Se levar em conta a origem do fato, os casos das duas autarquias extintas não são nem os mais antigos em tramitação no STJ. Um outro, por exemplo, à espera de julgamento da 1ª Seção, remete aos anos 60. Trata-se dos empréstimos compulsórios da Eletrobras.

Criada com a finalidade de gerar recursos ao governo para a expansão do setor elétrico, a contribuição era cobrada na conta de luz dos clientes com consumo superior a dois mil quilowatts/hora (kWh) por mês. A cobrança seria extinta em 1977, mas foi prorrogada até 1993.

Por lei, os consumidores poderiam depois converter os valores pagos em ações da Eletrobras. O julgamento sobre esse tema, no STJ, ocorreu em 2009. E desde lá está definido que deve haver a correção de tais créditos.

Só que os consumidores, depois disso, ingressaram com recursos alegando que a correção efetuada pela empresa foi menor do que a devida. Alguns não tiveram o total convertido em ações e, por isso, ainda têm valores a receber.

O julgamento que está suspenso por pedido de vista na 1ª Seção envolve a Decoradora Roma (REsp 790.288).

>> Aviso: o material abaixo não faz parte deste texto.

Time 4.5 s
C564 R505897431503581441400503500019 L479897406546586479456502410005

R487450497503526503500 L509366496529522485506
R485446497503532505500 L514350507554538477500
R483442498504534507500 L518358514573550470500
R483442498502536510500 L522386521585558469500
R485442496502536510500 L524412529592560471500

A empresa questiona a data final de aplicação dos juros remuneratórios, fixados em 6% ao ano. Pede que sejam aplicados até o efetivo pagamento, enquanto a Eletrobras defende a data da última assembleia de conversão, que ocorreu em 2005.

Os empréstimos compulsórios estão no centro de outra ação, também pendente de julgamento na Corte, em que a Eletrobrás duela diretamente com a União. A companhia pede para que o governo dívida com ela os valores que ainda terão de ser pagos aos consumidores em razão do empréstimo compulsório.

“Esses julgamentos são só a ponta do iceberg. Se fizer um pente-fino é capaz de a conta [do que cobram da União] dar mais de trilhão”, diz Aílton Soares de Oliveira, especialista em direito público e sócio do escritório A. Soares De Oliveira e Ponciano Advogados.